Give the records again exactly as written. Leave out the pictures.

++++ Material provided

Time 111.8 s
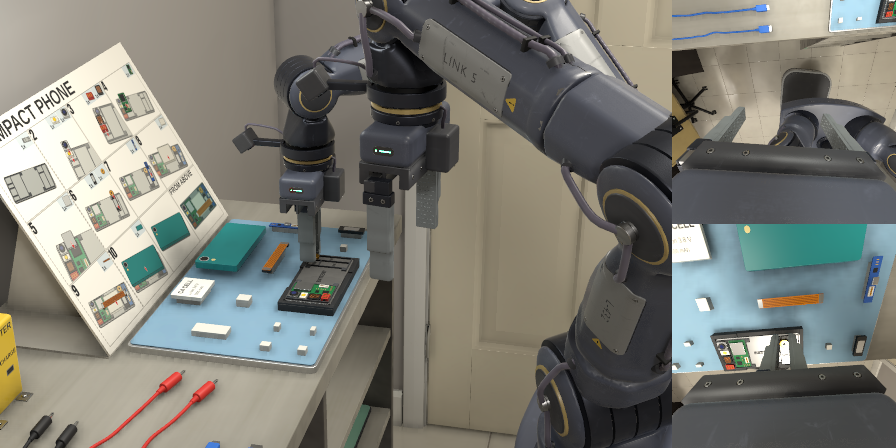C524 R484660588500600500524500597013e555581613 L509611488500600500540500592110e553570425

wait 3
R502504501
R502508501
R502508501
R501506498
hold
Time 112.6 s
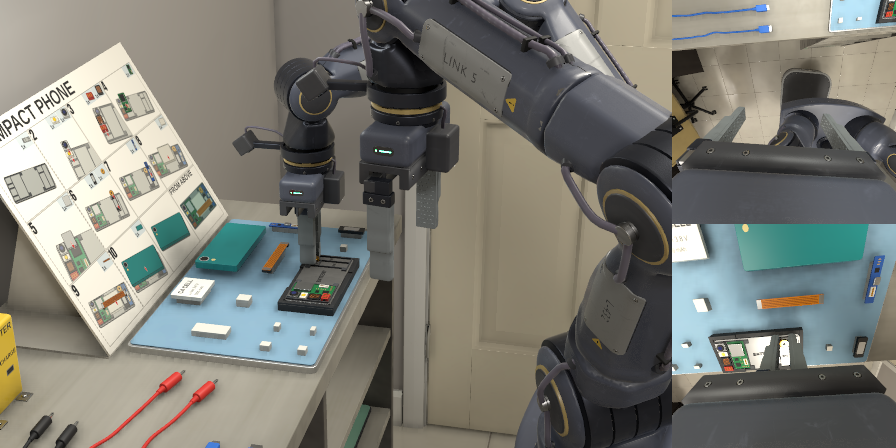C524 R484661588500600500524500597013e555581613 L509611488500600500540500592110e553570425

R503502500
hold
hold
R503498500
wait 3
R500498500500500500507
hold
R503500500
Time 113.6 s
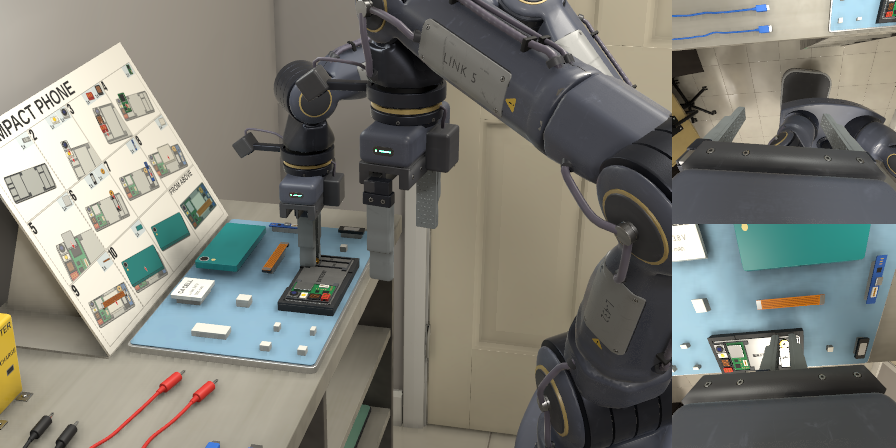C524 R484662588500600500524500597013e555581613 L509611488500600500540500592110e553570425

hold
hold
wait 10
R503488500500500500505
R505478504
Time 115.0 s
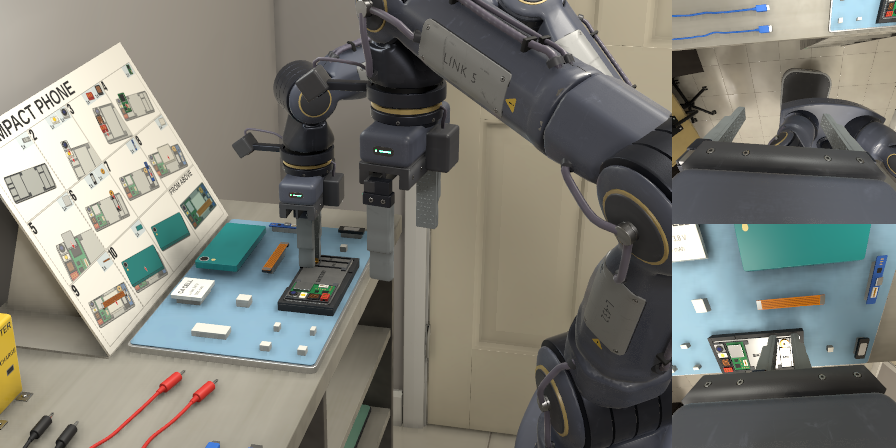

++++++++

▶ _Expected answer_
Time 111.8 s
C524 R484660588500600500524500597013e555581613 L509611488500600500540500592110e553570425

wait 3
R502504501
R502508501
R502508501
R501506498
hold
Time 112.6 s
C524 R484661588500600500524500597013e555581613 L509611488500600500540500592110e553570425

R503502500
hold
hold
R503498500
wait 3
R500498500500500500507
hold
R503500500
Time 113.6 s
C524 R484662588500600500524500597013e555581613 L509611488500600500540500592110e553570425

hold
hold
wait 10
R503488500500500500505
R505478504
Time 115.0 s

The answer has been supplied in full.